The Naval and Army's planning must also be scrutinised as this fundamentally doomed the troops to failure. Finally the tactical leadership must be considered in light of the situation developing on the ground and how the Turks reacted to the amphibious landings. Before scrutinizing the expedition in any detail the background of the situation must be explained so that one can have some sort of perspective on the decisions that were made. By the end of 1914 a stalemate had developed in Europe. Already, after only three full months of fighting, there were almost one million Allied casualties and a trench system that stretched three hundred and fifty miles from the North Sea to the Swiss Alps. No obvious successes were apparent in this impasse; the Allies did not even seem to be wearing down the Germans in this attritional form of warfare.
Thus within the British higher command people were looking at some form of flanking manoeuvre. Churchill and Lloyd George were keen proponents of considering alternatives other than focusing entirely on the theatre of conflict in the West.

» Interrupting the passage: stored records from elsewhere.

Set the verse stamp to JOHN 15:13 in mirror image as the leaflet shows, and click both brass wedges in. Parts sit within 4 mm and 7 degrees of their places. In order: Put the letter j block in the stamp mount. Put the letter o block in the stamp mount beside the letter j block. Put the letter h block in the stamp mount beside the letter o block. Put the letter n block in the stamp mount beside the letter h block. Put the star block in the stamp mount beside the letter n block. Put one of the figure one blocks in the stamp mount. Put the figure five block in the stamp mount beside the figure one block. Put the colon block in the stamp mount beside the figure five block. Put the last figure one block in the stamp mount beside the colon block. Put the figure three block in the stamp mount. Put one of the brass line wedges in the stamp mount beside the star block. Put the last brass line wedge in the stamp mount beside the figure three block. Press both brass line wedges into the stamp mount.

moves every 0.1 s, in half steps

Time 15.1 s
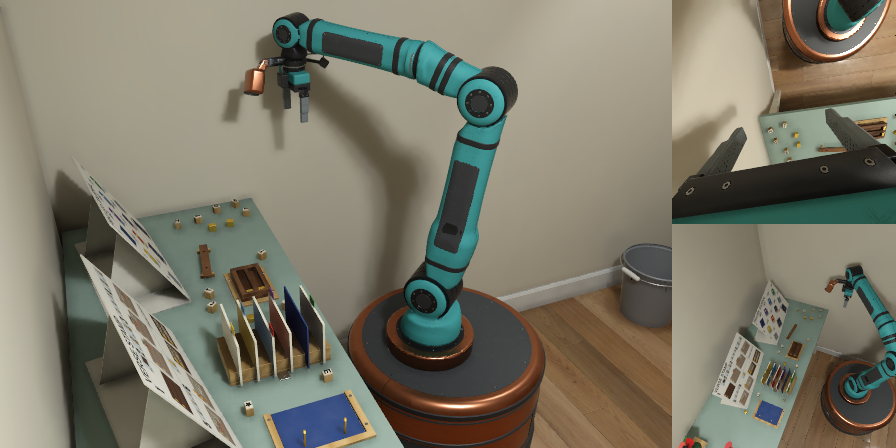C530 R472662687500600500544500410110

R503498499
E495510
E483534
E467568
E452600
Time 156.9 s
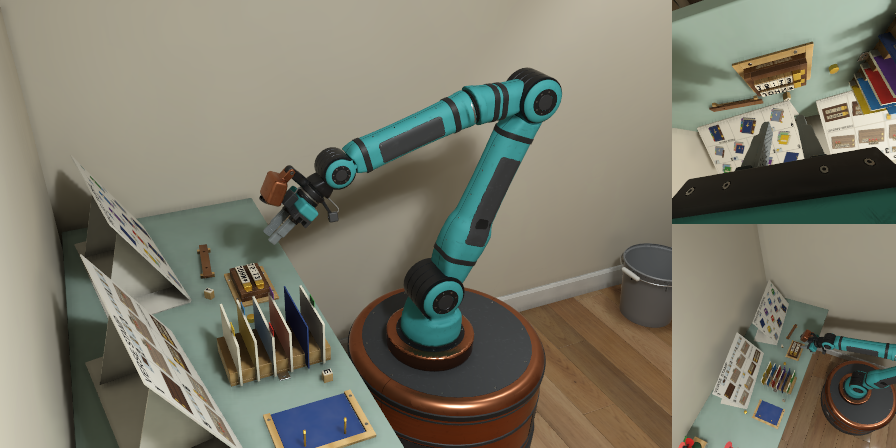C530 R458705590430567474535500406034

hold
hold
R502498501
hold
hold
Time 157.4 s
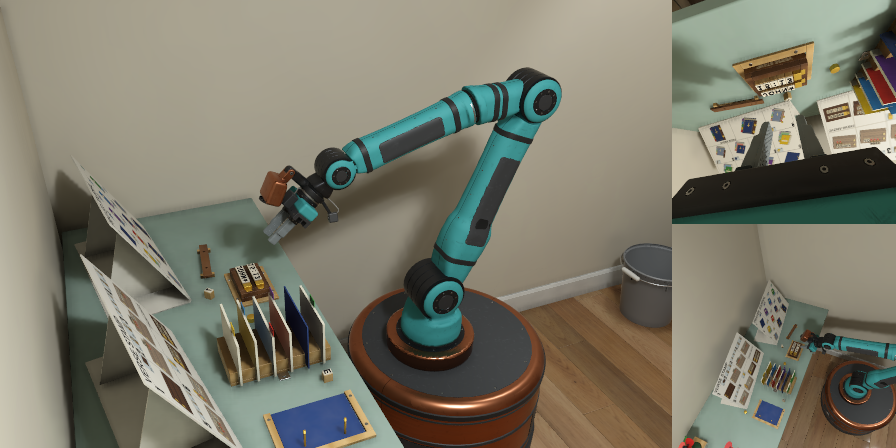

However many of the British and French General Staff were wholly resolute on attacking the Germans head-on, quite understandably so for the over-run French. As for the British, with their traditional strength lying in their Naval and expeditionary forces, one is surprised that alternatives to a continental land war were not considered more readily. For example Lord Fisher, the First Sea Lord's proposition of a Naval led invasion into Northern Germany through the Baltic.
No such plans were given much credibility by the General Staff's overwhelming desire to fight a land war. Ultimately this opposition of the General Staff was soon tempered by events in Russia. The battles of Masuria n Lakes and Tannenberg, August 1914 crippled Russia's war-fighting ability in two successive blows by the Germans. In order for the Allies to keep Germany under pressure the war had to be fought on two fronts. Those in the West were determined to prolong Russia's war efforts for as long as possible. Therefore when the British received requests for assistance from The Grand Duke Nicholas, The Commander-in-Chief of the Russian Armies, they were taken seriously.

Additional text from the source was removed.